- From: Julian Reschke <julian.reschke@gmx.de>
- Date: Fri, 10 Dec 2010 10:59:20 +0100
- To: Mark Nottingham <mnot@mnot.net>
- CC: Adam Barth <ietf@adambarth.com>, httpbis <ietf-http-wg@w3.org>
On 12.11.2010 08:53, Julian Reschke wrote:
> On 12.11.2010 05:58, Mark Nottingham wrote:
>> I'm confused. I thought that we were going to talk about error
>> handling in an appendix, but it appears you're starting to talk about
>> it here.
>
> 1) Yes, it should be an appendix.
>
> 2) Well, it's parsing advice. It appears that some readers have trouble
> understanding how to derive a parsing strategy from the way how we
> currently write specs, so this is an attempt to describe just that.
> ...
Here's an updated proposal (see also
<http://trac.tools.ietf.org/wg/httpbis/trac/attachment/ticket/259/i259.diff>):
-- snip --Appendix D. Parsing
This document does not require any specific handling of invalid
header field values.

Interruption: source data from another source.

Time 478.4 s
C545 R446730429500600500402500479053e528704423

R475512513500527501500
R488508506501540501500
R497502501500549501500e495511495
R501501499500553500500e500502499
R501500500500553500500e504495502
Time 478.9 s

With this in mind, the text below describes a
simple strategy for parsing the header field and detecting problems
in general, or in specific parameters.
D.1. Combine Multiple Instances of Content-Disposition
If the HTTP message contains multiple instances of the Content-
Disposition header field, combine all field values into a single one
as specified in Section 4.2 of [RFC2616].
D.2. Parsing for Disposition Type and Parameters
Using the simplified grammar below:
field-value = disp-type *( ";" param )
disp-type = token
param = token "=" value
...parse the field value into a disp-type (disposition type) and a
sequence of parameters (pairs of name (token) and value). Lower-case
all disposition types and parameter names.

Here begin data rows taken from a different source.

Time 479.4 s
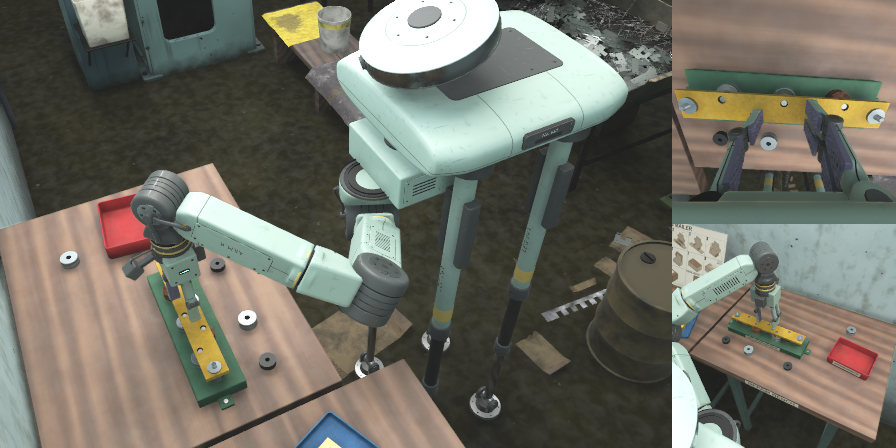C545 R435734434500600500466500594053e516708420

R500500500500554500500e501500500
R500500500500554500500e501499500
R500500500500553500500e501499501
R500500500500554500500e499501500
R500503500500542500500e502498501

If the field value does not conform to the grammar (such as when not
exactly one disposition type is specified), ignore the whole header
field.
D.3. Checking Cardinality Constraints
If the parameter sequence contains multiple instances of the same
parameter name, ignore the whole header field.

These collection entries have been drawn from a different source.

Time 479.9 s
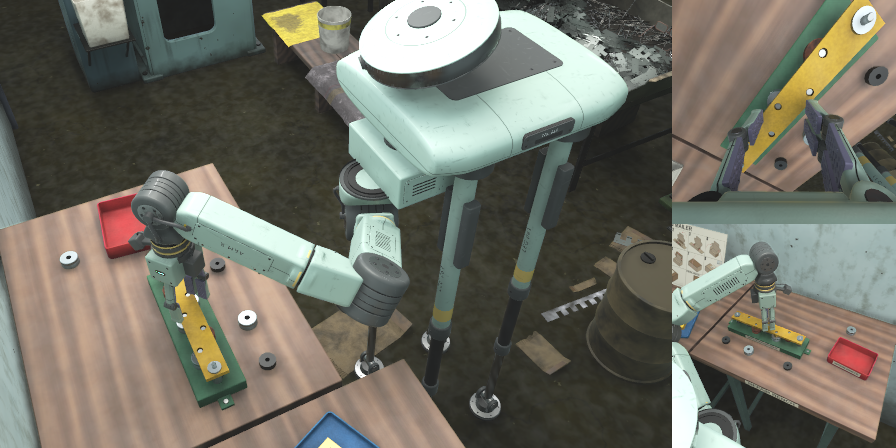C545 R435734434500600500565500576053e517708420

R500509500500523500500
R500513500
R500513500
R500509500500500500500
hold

D.4. Post-Process Parameter Values
For each parameter, post-process the associated value part according
to the grammar:
o According to Section 3.2.1 of [RFC5987] for parameters using the
RFC 5987 syntax (such as "filename*"). If this fails, just ignore
this parameter.
o According to the grammar for quoted-string (Section 2.2 of
[RFC2616]) for values starting with a double quote character (").
o Verbatim otherwise.
Note that this step starts with an octet sequence obtained from the
HTTP message, and results in a sequence of Unicode characters.
D.5. Extracting the Disposition Type
The parsing step (Appendix D.2) has returned the disposition type (to
be matched case-insensitively), which can be "attachment", "inline",
or an extension type. If the type is unknown, treat it like
"attachment" (see Section 3.2).
D.6. Determining the File Name
The parsing and post-processing steps resulted in a set of parameters
(name/value pairs). The suggested file name is the value of the
"filename*" parameter (when present), otherwise the value of the
"filename" parameter.
If neither is given, the UA can determine a name based on the
associated URI; for instance based on the last path segment.
Otherwise, the UA ought to post-process the suggested filename
according following Section 3.3. [[anchor10: We could say here that
UAs may reject filenames for security reasons, such as those with a
path separator character.]]
-- snip --
I'm still nervous going even so far; imagining how much additional text
we'd need in Part 1..7 to do this for all headers.
Best regards, Julian
Received on Friday, 10 December 2010 10:00:02 UTC